The next few days will be hectic, but in a good way I hope. Related: I recently (like, just this past week) heard someone talk about “the fun scale” and I can’t get it out of my head because it is so true and relatable. I think hosting Thanksgiving is likely a mix of Type I fun — enjoyable while it’s happening — and Type II fun — not as fun in the moment, but enjoyable in retrospect.
Here’s hoping for as much Type I fun as possible!
Emily Wakefield says
Take care Sarah, and show yourself some grace. I think we all struggle with similar stresses to some degree. I hope you can relax and enjoy your Thanksgiving day with family.

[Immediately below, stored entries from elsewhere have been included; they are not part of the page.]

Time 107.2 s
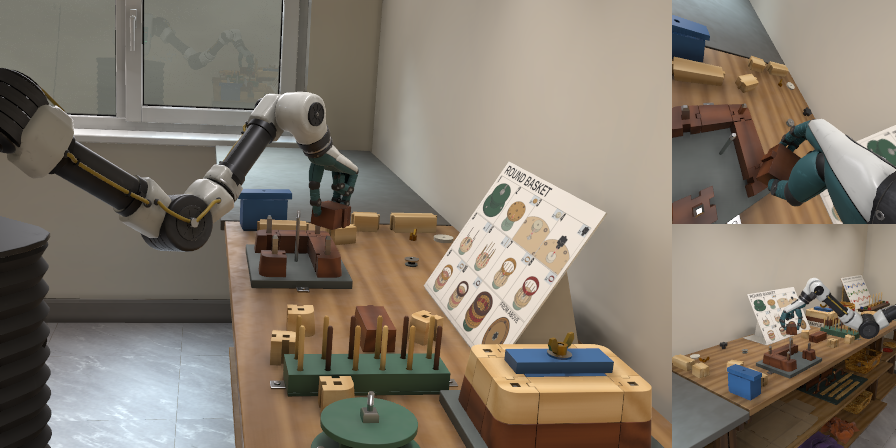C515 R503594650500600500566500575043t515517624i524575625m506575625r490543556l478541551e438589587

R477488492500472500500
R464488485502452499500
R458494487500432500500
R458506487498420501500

Side note: I enjoyed listening to your podcast with The Quilter on Fire.
Best wishes,
Emily
Barb Robinson says
A really honest post. I enjoy your writing a lot. Now my 50 cents worth. I remember being somewhere about your age. My hormones started shifting around and leaving me feeling just as you described. Be kinder to yourself knowing it’s just going to be this way for a bit. It won’t last forever. And you are accomplishing a lot. But it’s a different stage. Hugs. B.
Debbie says
I hear you, take care in whatever form works for you.
Becca says
I have no advice. Life. Adulting. It just feels harder for me lately too.

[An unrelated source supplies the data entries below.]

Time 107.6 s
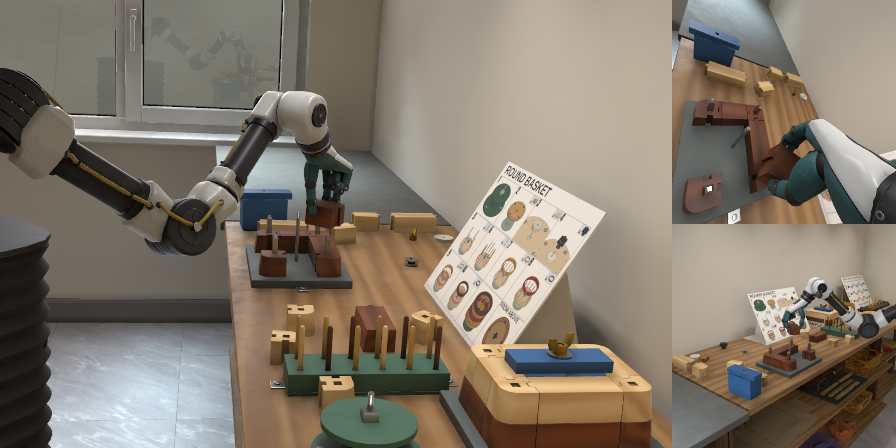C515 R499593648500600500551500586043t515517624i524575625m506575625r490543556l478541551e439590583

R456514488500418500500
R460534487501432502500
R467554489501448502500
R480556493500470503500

I will say planning vacations has not been as joyful and fun for me the last few years as it used to be. It just feels stressful. So one idea. Tell Jose to plan your summer trip and surprise you. But resist any urge to micromanage, be ok with turning up to the vacation and playing it by ear off his plans. The only input you need is which days to take off of work and what type of clothes to pack for you and the kids. I say this having never given up that kind of control over a vacation myself. But it sounds kind of nice.
San says
In case it makes you feel better: I think I can relate to the dichotomy that you describe about being “good” busy and feeling stressed out (and I for sure have a lot less going on in my life than you do). I was wondering if it might be Covid related, as we were forced to “slow down” and now feel overwhelmed by things picking up again?

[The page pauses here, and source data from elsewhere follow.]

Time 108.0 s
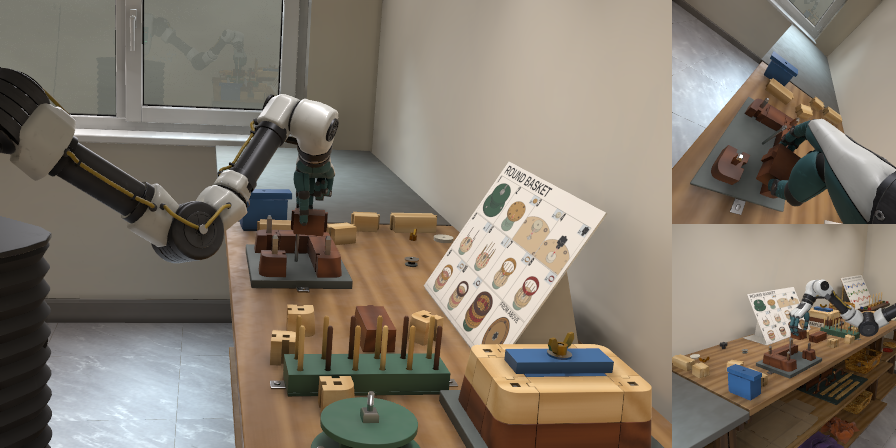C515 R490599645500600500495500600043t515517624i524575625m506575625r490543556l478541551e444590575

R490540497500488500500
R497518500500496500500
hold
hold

Anyway, I hope you had a lot of type I fun and enjoyed hosting Thanksgiving at your house!
Mary says
You are amazing, talented, kind and loving. First thing to remember, is Be Kind to Yourself. Second thing, make an appointment for a physical. Complete physical. Thyroid, hormones, vitamin levels, etc. Been there. Done that. When one thing is out of whack, everything seems to be “not quite right.”
Katie says
It’s okay to have ups and down times. It can’t always be perfect and I just try to take it day by day when I am having down times. This summer and fall was really hard for me for similarly inexplicable reasons. My best explanation is that we are fully coming out of the pandemic when there was just less going on, less to do, less expectation to do everything and be everywhere and without the grace that people were extending each other early on in the pandemic. I hear so many people feeling the same way. We are all burned out and still not past the stresses of the past few years. Hang in there and I love you sis!
ilana says
I really appreciate you sharing your experience! From the outside, you seem like a superhero — amazing creativity, interesting and serious job, dedicated parent and partner. I work hard to do any bit of one of those things! So, as many have already said, be kind to yourself, and do what feels right to you, and it’s ok if you choose to or feel you have to let some things be unfinished or not even started. Thanks for being open!